On a beaucoup écrit sur le sujet et ce, parfois même, avant la sortie du film : un casting annoncé comme « raciste » (Egyptiens essentiellement joués par des « blancs »), plusieurs choix d’interprétation discutables (Torturo en tête, Weaver aussi, …), une BA pas très convaincante, des FXs sans âme, un montage laborieux (les « coupes » produisent parfois un effet de chapitrage), des interdictions de diffusion dans certains pays du Magreb, etc… etc…
Au final, force est d’avouer que les impressions générales ne sont pas très élogieuses, c’est le moins qu’on puisse dire…
Et pourtant j’y suis allé!!
Happé par une certaine forme de curiosité face à cette grande vague « critique » mais surtout ô combien séduit par papy Scott dès que le vieux briscard s’attèle au « religieux » et à la politique. J’ai toujours criée haut et fort mon admiration pour son Kingdom of Heaven (version longue only!!) qui, malgré le monolithique Orlando Bloom, constitue sans doute ce qui s’est fait de mieux sur le thème de la justification des croisades. Impossible de ne pas citer LA réplique de Saladin qui résume toute la pensée de Scott sur le sujet. Juste après ceci:
Balian (Chevalier) : What is Jerusalem worth?

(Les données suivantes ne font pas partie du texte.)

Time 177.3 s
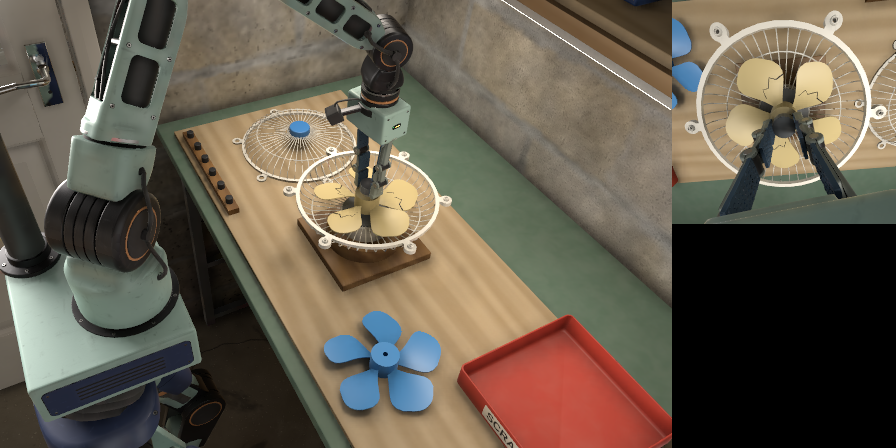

Saladin (Sultan) : Nothing. And everything!!
Alors EXODUS? Là où certains évoquent une nouvelle mode hollywoodienne (Noé comme figure de proue), moi j’y vois une grande cohérence par rapport à la filmo du réal. Une façon de pour lui de s’attaquer directement à la source : le récit biblique brut. Soyons clair dès à présent, EXODUS n’a rien d’un très grand film dans sa forme actuelle, mais son approche du « religieux » est particulièrement intéressante et plutôt subtile! Scott réussi à faire un film engagé mais qui ne créé pas la polémique (pour rappel l’interdiction du film ne fait suite qu’à un principe religieux basé sur la non représentation figurée du prophète, du Dieu - rien de neuf!), un film qui peut plaire (et déplaire) aux croyants ET aux athées. En gros une oeuvre qui cultive le respect ET l’insolence!
Le respect:
La première partie du film met en place de manière claire et assez classique les différentes « forces » en présence qui vont s’affronter pendant 2H30. Petite nuance quand même sur le fait qu’on ne s’attarde absolument pas sur les origines (cachées) de Moïse.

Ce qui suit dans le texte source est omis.